Here’s the thing, Twitter encourages all of us speak in headlines.  For newspapers, radio, and television, headlines are meant to be a tease to get you to learn more.  In all of those media, the art of the headline is to frame issues in the most heightened state of conflict or disagreement so that people will buy the paper or tune into your network (yes, they sell a product). Ostensibly, that follow-up step would lead to a greater understanding of an issue than reading the headlines revealed. This sometimes happened. As television and radio news moved into 24 news cycles (CNN, FOX, MSNBC), the agonistic tones intensified and, although the time allotted to the stories was significant, the snippets that most people heard were shout downs between commentators and guests, rather than a true exploration of the story.  Twitter doesn’t even try to get to the full story. It is only the shout down.

Last week I realized that even people that I know and love are behaving badly on Twitter.  They have embraced the format and tweet responses of outrage to everything that offends their sensibilities.  In the process, their tweets are promoting petty and divisive approaches to all topics.  Since I know these people to be smart and well read on the issues they tweet about, I must conclude that Twitter is the problem.  It is all sensational headlines with no opportunity for dialogue.

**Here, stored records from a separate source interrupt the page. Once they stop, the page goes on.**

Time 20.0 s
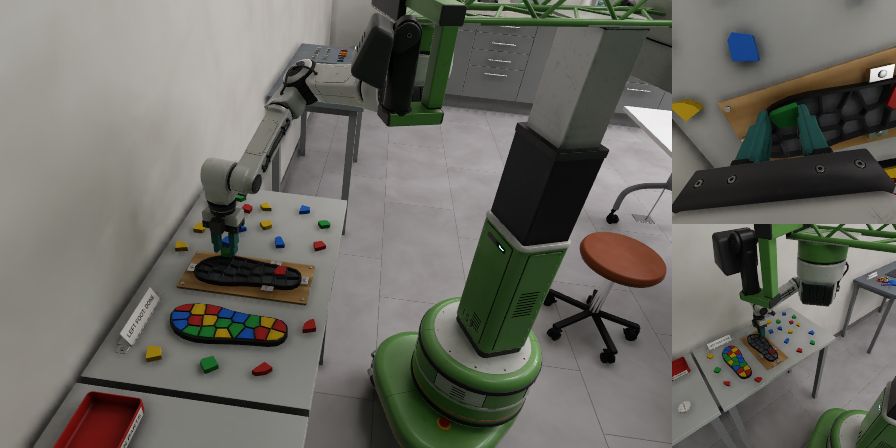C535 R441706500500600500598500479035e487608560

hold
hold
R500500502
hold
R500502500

Now some of you might be thinking that Twitter could lead us to the dialogue, but I don’t think so.  It is not what it is designed to do.  It is the perfect response and distraction medium, keeping us engaged in the next tweet, with no time left for research.  Even those who do their research about an issue continue to communicate in this abridged and inflammatory way. There appears to be no real motivation to go into the details of a story in rational tones. No, this just won’t do.

In higher education, our job is to do the opposite of Twitter.  We are tasked with helping students (and ourselves) see the full argument, not these truncated and fallacious syllogisms. We must learn to dig in and uncover as many assumptions as we can. Then we must examine the supporting and contradictory evidence before forming an opinion or drawing a conclusion. This is where true argument and debate live.

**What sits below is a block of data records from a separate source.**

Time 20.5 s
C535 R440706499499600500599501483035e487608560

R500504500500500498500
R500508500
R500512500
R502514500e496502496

True argument (as opposed to shouting matches) is what we should be fostering at all levels of education, because if we don’t do it, there will be no opportunity to develop these skills in our citizens. There are just too many distractions outside of our halls. The world is facing serious questions about how to organize our efforts around climate, poverty, mental & physical health, economy, equity, etc., and answering those questions will require reflective, evidence-based thinking. This thinking cannot be achieved through Twitter.

So, I’ve deleted the app, for now.  I may go back and figure out how to use it as a teaching tool, or even better encourage its use for poetry. But for now, I want to live in the opposite world where thinking still has a chance.